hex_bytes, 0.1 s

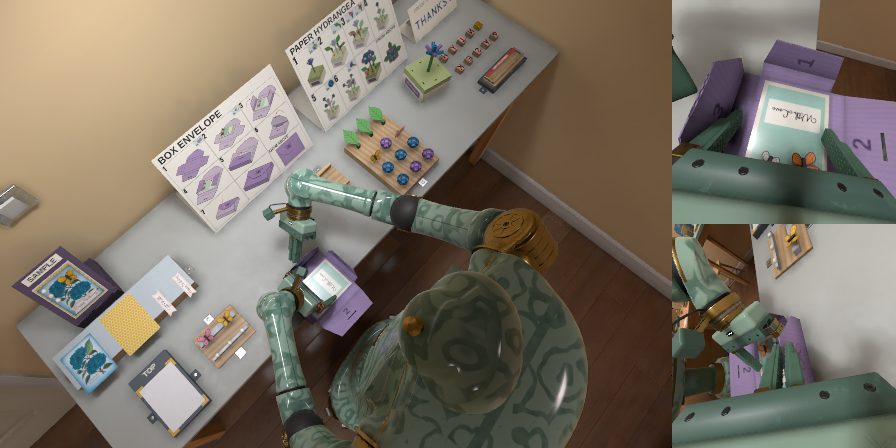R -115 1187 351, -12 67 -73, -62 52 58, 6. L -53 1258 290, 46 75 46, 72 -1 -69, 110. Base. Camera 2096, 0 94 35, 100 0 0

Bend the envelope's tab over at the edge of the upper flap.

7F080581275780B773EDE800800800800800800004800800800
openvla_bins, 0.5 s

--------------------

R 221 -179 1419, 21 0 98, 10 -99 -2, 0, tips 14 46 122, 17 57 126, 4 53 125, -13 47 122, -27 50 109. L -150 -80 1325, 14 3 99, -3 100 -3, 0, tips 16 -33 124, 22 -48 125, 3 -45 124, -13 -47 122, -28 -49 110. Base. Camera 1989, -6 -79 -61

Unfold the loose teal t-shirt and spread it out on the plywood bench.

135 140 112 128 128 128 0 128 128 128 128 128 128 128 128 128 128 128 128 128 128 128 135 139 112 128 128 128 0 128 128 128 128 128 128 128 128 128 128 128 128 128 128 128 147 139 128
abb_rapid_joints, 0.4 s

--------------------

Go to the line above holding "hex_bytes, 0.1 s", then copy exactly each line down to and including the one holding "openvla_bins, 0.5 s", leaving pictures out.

hex_bytes, 0.1 s

R -115 1187 351, -12 67 -73, -62 52 58, 6. L -53 1258 290, 46 75 46, 72 -1 -69, 110. Base. Camera 2096, 0 94 35, 100 0 0

Bend the envelope's tab over at the edge of the upper flap.

7F080581275780B773EDE800800800800800800004800800800
openvla_bins, 0.5 s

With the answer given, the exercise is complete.